Section 13. Università e territorio. Terza missione, trasferimento tecnologico e Scienza politica (University and Territory. Third Mission, Technology Transfer and Political Science)
Coordinators: Giovanni Allegretti (giovanni.allegretti@ces.uc.pt), Lorenzo Ciapetti (lorenzo.ciapetti@unibo.it)
Panel 13.1 L’impatto della “Terza missione” delle Università sullo sviluppo regionale e le città
Chairs: Patrizia Messina
Discussants: Paolo Graziano
Università Europea, capitalismo accademico e tripla elica.
Sara Petroccia (sarapetroccia@gmail.com), Andrea Pitasi (pitasigda@gmail.com), Emilia Ferone (emiliaferone@gmail.com)
Abstract
Già a partire dalla Bologna Declaration del 19 giugno 1999 un sistema educativo europeo comune ed unificato è diventato una priorità dell’agenda UE. La compatibilità e la comparabilità dei sistemi di alta formazione è riconosciuta come una condizione fondamentale per rendere competitivo il sistema educativo Europeo. Per realizzare un sistema universitario europeo è necessario individuare quali debbano essere le caratteristiche principali di questo sistema e quali le ripercussioni quindi sul capitale umano ed intellettuale dell’università ovvero professori, ricercatori e personale tecnico amministrativo. Nella Yerevan Communiqué del 14-15 maggio 2015 si esplicita la necessità per un’università Europea di incentivare lo spirito imprenditoriale e la stretta connessione che deve stabilirsi tra le tre missioni dell’università. È ormai noto quali siano le tre missioni dell’università: la ricerca, la didattica e la terza missione. Quanto alle prime due, sebbene si siano evolute nel corso del tempo diventando sempre più impegnative e valutate attraverso sistemi sempre più stringenti, sono storicamente le missioni che definivano l’università stessa. Sicuramente più nuova almeno in termini di formalizzazione è invece la terza missione ovvero il contributo che l’università dà alla crescita sociale e culturale della società in generale e della comunità più in particolare. Essa si esplica attraverso il rapporto che le università instaurano con le organizzazioni della società civile, con i mass media, con i gruppi di cittadini ecc. in una logica da tripla elica come teorizzata da Loet Leydesdorff.

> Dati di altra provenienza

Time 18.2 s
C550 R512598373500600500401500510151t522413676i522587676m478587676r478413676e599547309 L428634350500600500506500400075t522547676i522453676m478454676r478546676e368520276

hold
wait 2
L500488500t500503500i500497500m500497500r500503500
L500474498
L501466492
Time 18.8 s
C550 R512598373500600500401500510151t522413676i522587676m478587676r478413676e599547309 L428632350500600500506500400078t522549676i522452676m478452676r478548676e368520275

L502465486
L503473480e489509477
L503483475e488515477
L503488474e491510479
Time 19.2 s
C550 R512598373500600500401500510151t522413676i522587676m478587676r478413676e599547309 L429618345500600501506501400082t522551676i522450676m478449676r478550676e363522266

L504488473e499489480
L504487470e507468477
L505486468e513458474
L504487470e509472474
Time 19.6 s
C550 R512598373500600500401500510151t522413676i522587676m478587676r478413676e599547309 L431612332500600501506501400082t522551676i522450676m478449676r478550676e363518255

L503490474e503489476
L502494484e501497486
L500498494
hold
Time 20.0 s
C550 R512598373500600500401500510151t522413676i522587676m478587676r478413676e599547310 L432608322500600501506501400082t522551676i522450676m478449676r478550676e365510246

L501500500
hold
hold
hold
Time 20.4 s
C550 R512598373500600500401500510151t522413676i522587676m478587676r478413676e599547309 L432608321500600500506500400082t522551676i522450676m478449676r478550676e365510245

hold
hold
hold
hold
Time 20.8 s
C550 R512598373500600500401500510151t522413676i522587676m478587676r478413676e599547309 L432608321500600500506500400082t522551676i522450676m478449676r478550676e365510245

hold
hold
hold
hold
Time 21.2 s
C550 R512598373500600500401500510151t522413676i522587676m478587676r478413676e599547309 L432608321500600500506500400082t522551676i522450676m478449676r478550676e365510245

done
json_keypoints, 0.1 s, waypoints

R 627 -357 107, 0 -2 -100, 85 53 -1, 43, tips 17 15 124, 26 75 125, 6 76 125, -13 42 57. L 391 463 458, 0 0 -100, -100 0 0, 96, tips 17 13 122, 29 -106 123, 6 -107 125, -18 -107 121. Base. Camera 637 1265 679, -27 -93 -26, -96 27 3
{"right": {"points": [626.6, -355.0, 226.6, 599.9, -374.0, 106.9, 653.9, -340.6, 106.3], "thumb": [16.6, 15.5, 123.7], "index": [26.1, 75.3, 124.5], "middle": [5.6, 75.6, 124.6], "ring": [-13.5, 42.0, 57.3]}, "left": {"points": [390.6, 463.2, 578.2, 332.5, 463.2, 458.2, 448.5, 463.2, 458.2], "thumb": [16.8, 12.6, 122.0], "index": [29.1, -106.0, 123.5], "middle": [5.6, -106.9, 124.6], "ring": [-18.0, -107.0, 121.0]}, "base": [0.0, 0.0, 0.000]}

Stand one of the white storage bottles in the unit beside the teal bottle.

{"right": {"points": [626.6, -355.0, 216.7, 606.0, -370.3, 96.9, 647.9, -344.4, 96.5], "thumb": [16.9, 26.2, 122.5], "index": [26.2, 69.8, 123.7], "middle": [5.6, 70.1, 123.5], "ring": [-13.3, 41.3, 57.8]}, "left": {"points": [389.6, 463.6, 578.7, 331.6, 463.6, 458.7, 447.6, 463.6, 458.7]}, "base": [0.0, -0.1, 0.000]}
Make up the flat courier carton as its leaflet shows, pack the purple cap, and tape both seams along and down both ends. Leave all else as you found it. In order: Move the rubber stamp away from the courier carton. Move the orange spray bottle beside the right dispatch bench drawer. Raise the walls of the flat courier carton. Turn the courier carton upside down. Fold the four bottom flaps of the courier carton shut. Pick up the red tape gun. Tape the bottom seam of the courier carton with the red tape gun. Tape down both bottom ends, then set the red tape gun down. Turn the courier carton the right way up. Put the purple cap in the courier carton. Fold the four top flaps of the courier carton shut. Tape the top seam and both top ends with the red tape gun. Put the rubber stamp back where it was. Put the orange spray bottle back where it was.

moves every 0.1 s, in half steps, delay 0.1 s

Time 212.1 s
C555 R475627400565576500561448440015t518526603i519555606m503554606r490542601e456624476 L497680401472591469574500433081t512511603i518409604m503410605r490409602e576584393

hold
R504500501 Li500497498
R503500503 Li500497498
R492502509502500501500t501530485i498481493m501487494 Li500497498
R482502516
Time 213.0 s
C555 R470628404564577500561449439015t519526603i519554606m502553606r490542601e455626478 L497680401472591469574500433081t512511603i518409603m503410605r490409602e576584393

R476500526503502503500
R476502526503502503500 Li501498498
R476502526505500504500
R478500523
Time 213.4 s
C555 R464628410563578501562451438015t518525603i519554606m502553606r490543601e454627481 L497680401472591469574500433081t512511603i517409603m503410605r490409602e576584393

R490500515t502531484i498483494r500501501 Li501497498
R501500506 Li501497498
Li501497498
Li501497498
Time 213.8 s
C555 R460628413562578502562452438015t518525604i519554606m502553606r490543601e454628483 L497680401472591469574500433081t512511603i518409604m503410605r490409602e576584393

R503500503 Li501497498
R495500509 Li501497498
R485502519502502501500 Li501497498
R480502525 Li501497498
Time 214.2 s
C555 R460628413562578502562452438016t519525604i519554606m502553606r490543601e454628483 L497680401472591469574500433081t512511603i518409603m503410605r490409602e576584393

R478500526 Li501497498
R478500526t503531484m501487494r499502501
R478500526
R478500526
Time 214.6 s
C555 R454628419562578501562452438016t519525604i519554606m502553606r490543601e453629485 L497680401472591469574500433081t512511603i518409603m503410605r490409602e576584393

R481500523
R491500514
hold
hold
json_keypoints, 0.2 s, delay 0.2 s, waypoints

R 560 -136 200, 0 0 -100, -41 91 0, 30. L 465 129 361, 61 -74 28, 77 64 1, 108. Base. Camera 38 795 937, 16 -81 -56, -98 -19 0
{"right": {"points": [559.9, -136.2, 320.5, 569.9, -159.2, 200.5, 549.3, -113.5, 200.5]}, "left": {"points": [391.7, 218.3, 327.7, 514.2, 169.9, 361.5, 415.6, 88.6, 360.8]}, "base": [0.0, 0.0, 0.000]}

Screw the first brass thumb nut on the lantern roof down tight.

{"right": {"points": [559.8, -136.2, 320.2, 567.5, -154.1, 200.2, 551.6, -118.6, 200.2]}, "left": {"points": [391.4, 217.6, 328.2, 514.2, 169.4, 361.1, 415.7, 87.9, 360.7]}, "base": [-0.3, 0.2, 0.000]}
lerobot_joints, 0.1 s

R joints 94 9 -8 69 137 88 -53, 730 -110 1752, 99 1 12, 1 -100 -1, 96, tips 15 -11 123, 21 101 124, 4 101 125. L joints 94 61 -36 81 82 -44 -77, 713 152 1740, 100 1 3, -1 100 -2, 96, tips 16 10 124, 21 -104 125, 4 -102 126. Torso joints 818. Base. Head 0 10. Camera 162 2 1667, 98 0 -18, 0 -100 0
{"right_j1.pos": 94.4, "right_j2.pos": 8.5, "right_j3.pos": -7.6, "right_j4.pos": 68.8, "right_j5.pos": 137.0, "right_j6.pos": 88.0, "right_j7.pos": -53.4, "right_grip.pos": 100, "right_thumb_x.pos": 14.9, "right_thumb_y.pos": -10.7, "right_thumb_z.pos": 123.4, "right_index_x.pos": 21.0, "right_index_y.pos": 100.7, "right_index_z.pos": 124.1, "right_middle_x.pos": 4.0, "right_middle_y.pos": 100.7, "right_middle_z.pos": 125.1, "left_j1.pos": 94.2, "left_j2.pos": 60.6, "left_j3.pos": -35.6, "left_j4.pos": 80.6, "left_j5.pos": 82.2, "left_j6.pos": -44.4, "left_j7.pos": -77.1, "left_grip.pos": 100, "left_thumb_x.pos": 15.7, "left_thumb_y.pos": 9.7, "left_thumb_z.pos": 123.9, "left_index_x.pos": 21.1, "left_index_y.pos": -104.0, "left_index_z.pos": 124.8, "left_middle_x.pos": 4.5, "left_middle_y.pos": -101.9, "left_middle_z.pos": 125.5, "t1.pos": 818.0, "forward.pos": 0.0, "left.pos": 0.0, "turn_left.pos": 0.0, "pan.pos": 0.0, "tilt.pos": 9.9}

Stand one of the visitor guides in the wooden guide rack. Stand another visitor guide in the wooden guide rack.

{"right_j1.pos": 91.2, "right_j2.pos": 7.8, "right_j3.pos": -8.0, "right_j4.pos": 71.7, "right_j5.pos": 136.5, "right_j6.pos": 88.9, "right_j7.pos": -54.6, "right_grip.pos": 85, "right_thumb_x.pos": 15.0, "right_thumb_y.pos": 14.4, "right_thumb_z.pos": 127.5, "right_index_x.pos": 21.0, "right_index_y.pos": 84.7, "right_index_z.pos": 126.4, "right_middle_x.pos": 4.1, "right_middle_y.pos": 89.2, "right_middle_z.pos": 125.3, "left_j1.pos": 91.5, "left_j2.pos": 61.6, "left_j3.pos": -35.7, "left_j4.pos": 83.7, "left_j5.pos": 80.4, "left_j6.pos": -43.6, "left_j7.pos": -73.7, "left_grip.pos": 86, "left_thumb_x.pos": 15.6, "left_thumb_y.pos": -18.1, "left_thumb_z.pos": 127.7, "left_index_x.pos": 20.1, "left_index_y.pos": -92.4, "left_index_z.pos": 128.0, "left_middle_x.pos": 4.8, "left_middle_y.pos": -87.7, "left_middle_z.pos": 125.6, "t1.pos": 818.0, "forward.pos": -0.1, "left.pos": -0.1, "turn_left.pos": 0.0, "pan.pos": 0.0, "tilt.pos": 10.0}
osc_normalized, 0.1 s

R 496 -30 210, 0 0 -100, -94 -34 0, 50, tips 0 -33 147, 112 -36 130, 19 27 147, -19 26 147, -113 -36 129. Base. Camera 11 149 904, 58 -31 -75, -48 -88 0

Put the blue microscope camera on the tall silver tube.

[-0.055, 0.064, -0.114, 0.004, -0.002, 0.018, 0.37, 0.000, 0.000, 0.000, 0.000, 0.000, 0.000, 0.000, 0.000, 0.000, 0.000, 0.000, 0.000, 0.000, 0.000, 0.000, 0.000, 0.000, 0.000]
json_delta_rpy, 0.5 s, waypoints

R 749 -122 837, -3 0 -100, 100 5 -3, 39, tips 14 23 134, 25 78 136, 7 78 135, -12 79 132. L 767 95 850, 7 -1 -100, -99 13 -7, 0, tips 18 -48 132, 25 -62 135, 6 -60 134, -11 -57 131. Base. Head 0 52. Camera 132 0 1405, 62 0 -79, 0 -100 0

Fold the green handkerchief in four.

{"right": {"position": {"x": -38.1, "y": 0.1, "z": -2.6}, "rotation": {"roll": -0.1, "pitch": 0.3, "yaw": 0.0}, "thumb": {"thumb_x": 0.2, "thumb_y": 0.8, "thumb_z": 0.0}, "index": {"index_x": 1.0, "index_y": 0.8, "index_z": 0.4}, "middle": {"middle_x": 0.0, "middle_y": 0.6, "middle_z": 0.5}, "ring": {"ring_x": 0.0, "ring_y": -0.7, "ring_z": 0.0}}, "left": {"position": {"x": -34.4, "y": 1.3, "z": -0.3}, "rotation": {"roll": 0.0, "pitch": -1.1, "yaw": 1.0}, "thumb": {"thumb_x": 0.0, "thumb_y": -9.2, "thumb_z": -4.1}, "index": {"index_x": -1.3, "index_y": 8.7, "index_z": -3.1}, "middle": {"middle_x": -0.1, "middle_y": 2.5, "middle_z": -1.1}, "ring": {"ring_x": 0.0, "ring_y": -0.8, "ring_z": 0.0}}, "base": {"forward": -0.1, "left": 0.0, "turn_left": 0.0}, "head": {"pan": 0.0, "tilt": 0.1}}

Una caratteristica fondamentale è l’imprenditorialità: un’università Europea deve essere imprenditoriale e per essere tale deve trasformare la propria organizzazione e la propria struttura per renderla flessibile e costantemente in ascolto della società civile. È un’università che, per opera della terza missione e della tripla elica, cambia al cambiare della società che a sua volta cambia al cambiare dell’università. Le trasformazioni riguardano soprattutto il capitale umano che si trasforma in capitale intellettuale che in questo caso è capitale accademico. L’università europea della conoscenza opera quindi in un regime di capitalismo accademico ovvero, usando le parole di Slaughter, Leslie and Rhoades, acquisisce comportamenti market-like dotandosi di strutture interne che fungano da connettori con il mondo esterno in una sorta di “commercializzazione” dei propri prodotti.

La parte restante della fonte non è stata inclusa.